The use of vendor management system technology and managed service provider services has become increasingly widespread at midsize to large enterprises over the past decade. As a result, a key strategic concern for many staffing companies is not only how to delight the underlying enterprise client, but also how to partner effectively with that client’s VMS provider and MSP operator.

Professional Basics

Global spend via VMS grew 10% in 2018 to reach $170 billion, according to Staffing Industry Analysts’ estimates. Nearly two-thirds of this spend occurred in the Americas region, where spend increased 9% last year to $110 billion. The increase in spend was riven by companies adopting VMS for the first time as well as by companies with an existing VMS growing their spend and expanding the types of spend managed by their systems. Regarding the latter, a key evolution of VMS capabilities involves the procure-to-pay cycle of spend on statement-of-work projects and outsourced services. This is in addition to the core mission of managing temporary worker and staffing supplier spend. Another expansion in capability: VMS offerings that support direct sourcing, the ability to curate and engage a pool of already-identified talent as a means of obtaining contingent workers directly without needing a staffing firm.

VMS providers also continue to differentiate based upon whether they have more of a spend management focus or a talent focus. This correspondingly aligns with whether the client’s procurement or HR group plays a greater role in leading an enterprise’s contingent workforce program.

SIA’s recently released VMS Landscape report also discusses a number of new features being offered by VMS providers, based on responses from 16 VMS firms, ranging from large providers Beeline and Coupa to smaller niche platforms. User interface and mobile app/device functionality continue to be areas of constant innovation and improvement, with VMS platforms typically offering basic time and expense approvals by hiring managers or program managers, and increasingly offering a broader set of services — including requisition and contract management via mobile device.
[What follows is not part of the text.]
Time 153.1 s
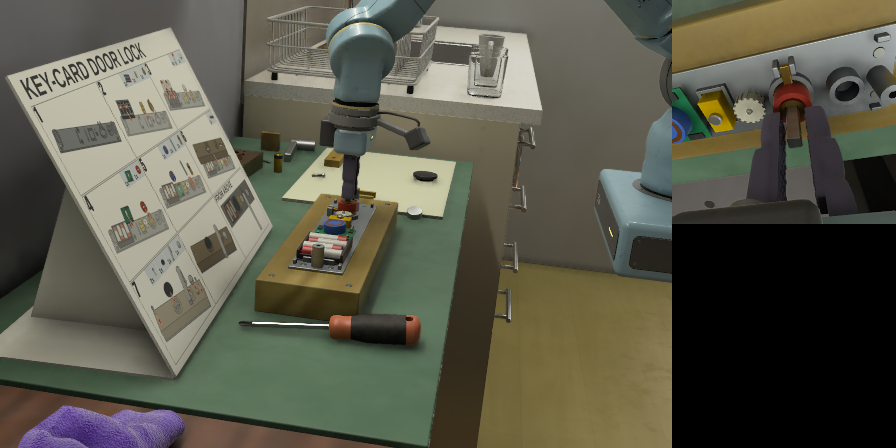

Regarding workforce planning and benchmarking, some VMS providers offer predictive analytics and cross-customer benchmarking built into the tool to provide a higher level of analysis and market intelligence beyond traditional dashboards of metrics. Other technology advancements include the use of AI engines to help with résumé parsing and candidate matching, as well as voice recognition functionality.

Trends With MSP Providers

SIA’s Workforce Solutions Buyer Survey suggests that a majority of large enterprises use MSP services, although use is not quite as widespread as VMS. The gap is explained by enterprises that use a single master vendor or have an internally managed contingent workforce program instead of using an MSP. SIA estimates that global spend via MSP was $141 billion in 2018, an 8% increase over the prior year. MSP spend in the Americas was $79 billion, a 1% increase. The slower growth rate represented a bit of a pause after growth in prior years, and also some degree of market saturation.
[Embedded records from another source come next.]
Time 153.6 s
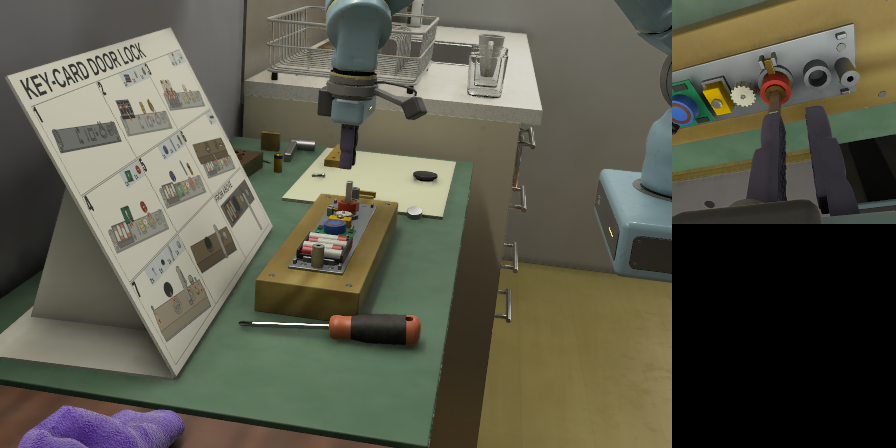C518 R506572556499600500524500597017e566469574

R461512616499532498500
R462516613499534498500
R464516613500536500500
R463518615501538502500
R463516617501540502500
SIA’s MSP Landscape report contains a variety of findings collected from surveys and interviews with 26 MSP providers, accounting for a combined $101 billion in spend in 2018. The report identifies the five largest providers in alphabetical order as Allegis Global Solutions, KellyOCG, Pontoon, Randstad Sourceright and Tapfin — all with more than $6 billion in annual managed spend.

Key trends among MSP providers include investments in MSP staff for training and retention, greater service offerings for midmarket clients, and more offerings involving RPO and total talent management. Regarding staff training, MSP providers continue to see staff quality and consistency as a key driver of service quality, both for their client-facing on-site staff as well as for their employees in centralized and offshore delivery centers. Regarding midmarket clients, MSP firms continue to expand their customer base with midsized firms, in some cases offering streamlined programs or programs serviced by delivery centers to be more cost effective. Lastly, regarding total talent management, 90% of providers in the MSP Landscape study offer RPO services, and 15% of contracts feature MSP and RPO together in a single agreement.

Into the Future

As spend flowing through VMS and MSP continues to grow globally and in the Americas region, staffing suppliers have a large market opportunity if they are able to meet the demanding needs of enterprise and midmarket employers. And as client sophistication and technology continue to advance, VMS and MSP providers will keep pushing the envelope in terms of the quality and variety of services they aim to deliver across an increasingly global scale.